Congress should not accept President Barack Obama's claim that U.S. efforts against Libya don't fall under the War Powers Act. Credit: Bloomberg News File

President Barack Obama tried hard Wednesday to make the case that he doesn't need congressional approval to continue the air war in Libya because it's not the kind of hostilities covered by the War Powers Act. He tried and failed.

However he parses the definition of hostilities, the intent of Congress reflected in the act is clear. A president can commit the U.S. military to a fight, but after 60 days he needs the permission of Congress to continue. It's a pragmatic arrangement that gives a president the latitude to respond to fast-moving events while honoring the Constitution, which gives Congress alone the power to declare war. If Obama is allowed to blow a hole in the law for Libya, there will be almost no limit to a president's power to wage war.

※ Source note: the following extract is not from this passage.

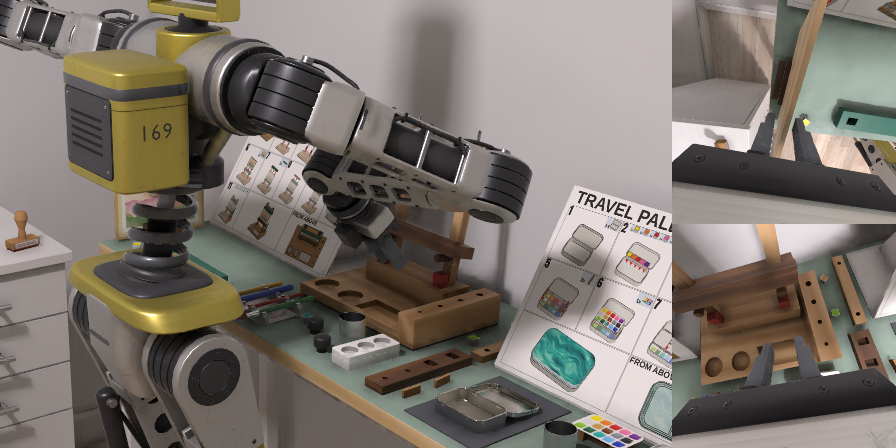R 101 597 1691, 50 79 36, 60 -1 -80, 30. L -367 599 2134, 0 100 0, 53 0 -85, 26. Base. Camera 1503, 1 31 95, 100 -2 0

Congress has been uncharacteristically aggressive and bipartisan in insisting that Obama follow the letter of the law in Libya. That restiveness is a reflection of the public's growing war fatigue.

A decade after 9/11, there are serious questions about the wisdom of war on so many fronts around the globe. Terrorism is still a threat, and the nation must remain vigilant. But Osama bin Laden is dead and al-Qaida -- which has taken lately to announcing executive successions on its website and producing an online magazine -- isn't the fearsome force it once was.

With U.S. troops being withdrawn from Iraq, and Obama expected to announce in the next few weeks how many of the 100,000 U.S. troops in Afghanistan he will withdraw in July, the time is right for a national dialogue on the future of the nation's wars -- including the conflict in Libya.

NATO recently extended until Sept. 27 the air war and no-fly zone it initiated in March to protect Libyan civilians. So a mission that was supposed to be quick and limited shows signs of morphing into something more, a protracted civil war with NATO holding out for the ouster of Libyan dictator Moammar Gadhafi.

Looking to continue the fight without congressional approval, Obama insisted in a 32-page report to Congress that the Libya campaign is not the sort of hostilities envisioned by the War Powers Act. He argues that there are no U.S. ground troops in Libya, U.S. forces are not in harm's way and have not been directly involved in hostilities since NATO took over in April. That's when the U.S. moved into a support role that involves no active exchanges of fire with hostile troops. But the U.S. is hitting targets in Libya with missiles from unmanned drone aircraft.

The War Powers Act doesn't define hostilities. And the Supreme Court has never ruled on the issue. Ten members of Congress sued Wednesday, asking a judge to order Obama to pull the United States out of the operation. But the courts have historically declined to decide "political questions," leaving issues such as war to the other branches.

There is no ambiguity here. There is a shooting war going on in Libya. NATO, including the United States, is firing missiles into that nation, destroying government facilities and killing people to protect and assist one side in the conflict. That's a war, and Obama needs the approval of Congress to keep fighting it.